The authorities say that part of the difficulties in containing the violence is that many of the protagonists are minors. "However many we capture, the law requires us to free them," says Yamil Moreno, commander of the special group of Police, that with 900 men, started operations in the zone in January.
There the kids are the protagonists of the war as victimizers as they are the victims. Just in the last three months, eight children have arrived to the hospital injured by bullets. Half of them have died. This statistic sums up the most worrying statistics on the violence. Last year, 403 people were murdered in Buenaventura, which elevated the murder rate to 130 people every 100,000, the highest in the country. This year, Legal Medicine already registers 184 violent deaths, with 73 murders just in the month of April, four of which were done by dismembering [the victims].

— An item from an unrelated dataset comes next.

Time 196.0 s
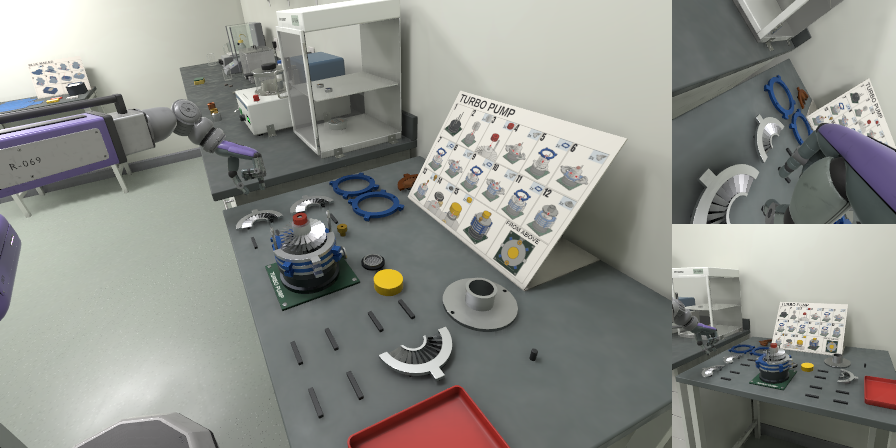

The employers of the Port are looking desperately for the violence in the city to disappear. They are worried by the stigma in a zone where millions of investments exist and, [worried] because the violence, [where] the poorest barrios can be turned into commercial zones. Just last Friday, a small bomb seemed to announce that the war is moving towards the center of Buenaventura. This was the twenty-first attack with explosives in what goes without stopping this year.
The worst thing for the humble barrios of the Port is that the presence of the state is limited to neutralizing the stigma of the city. [And] that the "solutions" do not take into consideration the narco-trafficking, which is the root of the problem, and cannot alleviate the misery in which the inhabitants live in his place where the bullets silence the sea.